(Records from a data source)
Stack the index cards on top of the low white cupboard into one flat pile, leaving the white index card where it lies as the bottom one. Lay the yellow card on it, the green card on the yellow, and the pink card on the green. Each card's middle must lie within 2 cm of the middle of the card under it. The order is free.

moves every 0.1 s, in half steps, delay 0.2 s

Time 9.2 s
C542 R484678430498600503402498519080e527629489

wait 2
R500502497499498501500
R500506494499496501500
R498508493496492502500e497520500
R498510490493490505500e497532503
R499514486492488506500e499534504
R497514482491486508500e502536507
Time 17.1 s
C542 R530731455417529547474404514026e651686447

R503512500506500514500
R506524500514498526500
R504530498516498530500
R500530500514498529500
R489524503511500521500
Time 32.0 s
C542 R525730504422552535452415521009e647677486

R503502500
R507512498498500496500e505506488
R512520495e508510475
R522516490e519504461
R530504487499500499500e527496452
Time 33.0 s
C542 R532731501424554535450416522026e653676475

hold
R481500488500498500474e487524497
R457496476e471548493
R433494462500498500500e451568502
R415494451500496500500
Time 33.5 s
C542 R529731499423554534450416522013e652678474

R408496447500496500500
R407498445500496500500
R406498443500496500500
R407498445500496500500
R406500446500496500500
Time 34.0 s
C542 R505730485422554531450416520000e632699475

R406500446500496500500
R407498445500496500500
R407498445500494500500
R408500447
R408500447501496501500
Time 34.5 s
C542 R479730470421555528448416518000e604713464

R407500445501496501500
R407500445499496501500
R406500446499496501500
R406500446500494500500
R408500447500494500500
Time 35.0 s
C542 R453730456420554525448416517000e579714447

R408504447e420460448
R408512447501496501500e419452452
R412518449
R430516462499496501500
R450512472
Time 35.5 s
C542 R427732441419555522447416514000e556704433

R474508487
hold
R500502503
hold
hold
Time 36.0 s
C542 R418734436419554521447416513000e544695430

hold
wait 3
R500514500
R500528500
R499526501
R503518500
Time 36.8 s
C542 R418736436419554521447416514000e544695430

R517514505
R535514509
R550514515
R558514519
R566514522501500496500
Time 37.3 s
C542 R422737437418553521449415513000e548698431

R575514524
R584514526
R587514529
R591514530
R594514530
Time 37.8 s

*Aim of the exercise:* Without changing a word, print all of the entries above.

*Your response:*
Stack the index cards on top of the low white cupboard into one flat pile, leaving the white index card where it lies as the bottom one. Lay the yellow card on it, the green card on the yellow, and the pink card on the green. Each card's middle must lie within 2 cm of the middle of the card under it. The order is free.

moves every 0.1 s, in half steps, delay 0.2 s

Time 9.2 s
C542 R484678430498600503402498519080e527629489

wait 2
R500502497499498501500
R500506494499496501500
R498508493496492502500e497520500
R498510490493490505500e497532503
R499514486492488506500e499534504
R497514482491486508500e502536507
Time 17.1 s
C542 R530731455417529547474404514026e651686447

R503512500506500514500
R506524500514498526500
R504530498516498530500
R500530500514498529500
R489524503511500521500
Time 32.0 s
C542 R525730504422552535452415521009e647677486

R503502500
R507512498498500496500e505506488
R512520495e508510475
R522516490e519504461
R530504487499500499500e527496452
Time 33.0 s
C542 R532731501424554535450416522026e653676475

hold
R481500488500498500474e487524497
R457496476e471548493
R433494462500498500500e451568502
R415494451500496500500
Time 33.5 s
C542 R529731499423554534450416522013e652678474

R408496447500496500500
R407498445500496500500
R406498443500496500500
R407498445500496500500
R406500446500496500500
Time 34.0 s
C542 R505730485422554531450416520000e632699475

R406500446500496500500
R407498445500496500500
R407498445500494500500
R408500447
R408500447501496501500
Time 34.5 s
C542 R479730470421555528448416518000e604713464

R407500445501496501500
R407500445499496501500
R406500446499496501500
R406500446500494500500
R408500447500494500500
Time 35.0 s
C542 R453730456420554525448416517000e579714447

R408504447e420460448
R408512447501496501500e419452452
R412518449
R430516462499496501500
R450512472
Time 35.5 s
C542 R427732441419555522447416514000e556704433

R474508487
hold
R500502503
hold
hold
Time 36.0 s
C542 R418734436419554521447416513000e544695430

hold
wait 3
R500514500
R500528500
R499526501
R503518500
Time 36.8 s
C542 R418736436419554521447416514000e544695430

R517514505
R535514509
R550514515
R558514519
R566514522501500496500
Time 37.3 s
C542 R422737437418553521449415513000e548698431

R575514524
R584514526
R587514529
R591514530
R594514530
Time 37.8 s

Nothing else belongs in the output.